Friday, February 6, 2009

Why can't this leave my mind?

Why can't this leave my mind?
Why can't this leave my brain?
Why can't this leave my thoughts?
Why do I tear up every time I think about it?
Why can't I just get past my fear?

I've heard so many things about blood tests. I've never been so afraid in my entire life. I haven't been so worried or scared, either. I don't even know how I'm going to make it through this appointment, on my first (of two) days off of school, this semester. If I could choose one thing to leave my life, I'd pick my fear of needles. Even thinking about the shot I got yesterday, makes me tremble, and get teary-eyed. I CANNOT stop thinking about this. I'm overreacting, I know it. I'm even annoying myself. I'm working myself up, for something that will be over with in less than five minutes. I could go on, and on about how terrified, and nervous I am. Honestly, I could write paragraphs (in detail) describing it. "It's just one needle", or "It's not even a big deal, you're such a baby". But really, I'm not. I'm sure you guys have fears too. And if you had to face your number one fear, I'm sure you'd be acting this way too.

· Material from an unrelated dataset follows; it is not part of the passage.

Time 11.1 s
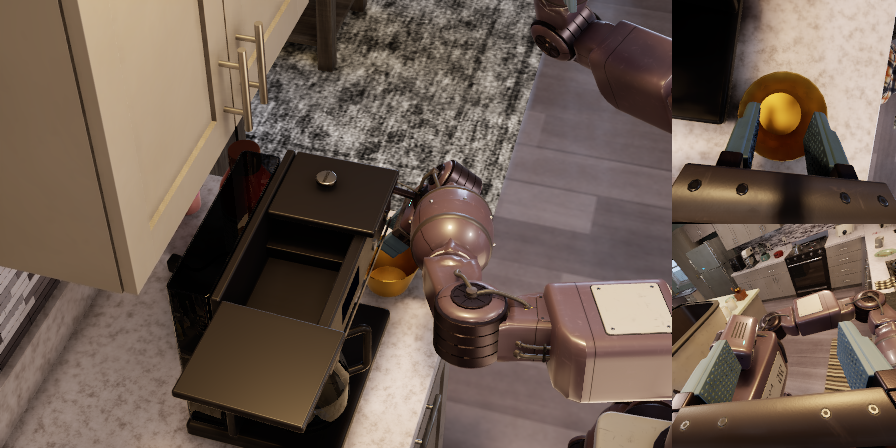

I guess there's a first for everything, and my first blood test is on President's Day. Thanks Mom for scheduling the worst day of my life, knowing how hysterical I'll be on that day. I'd rather have ANYTHING than this. Anything...

1 comment:

lyssa said...

if it makes you feel better, i'm having a blood test on the 16th too! i can't believe you've never had one though, you lucky duck. i have to have them once a month :[ they suck, but like, if you'd be more comfortable sitting down, TELL THE NURSE. they're always really understanding, because most people aren't thrilled about getting their blood drawn. you will be fine though, i promise :]
i honestly hate having it done more than anything in the world, but i have to. if you have to bring your ipod to listen to music, then do that. or have the nurse talk to you, just try not to think about what is happening. and DONT LOOK. it freaks me out to look haha.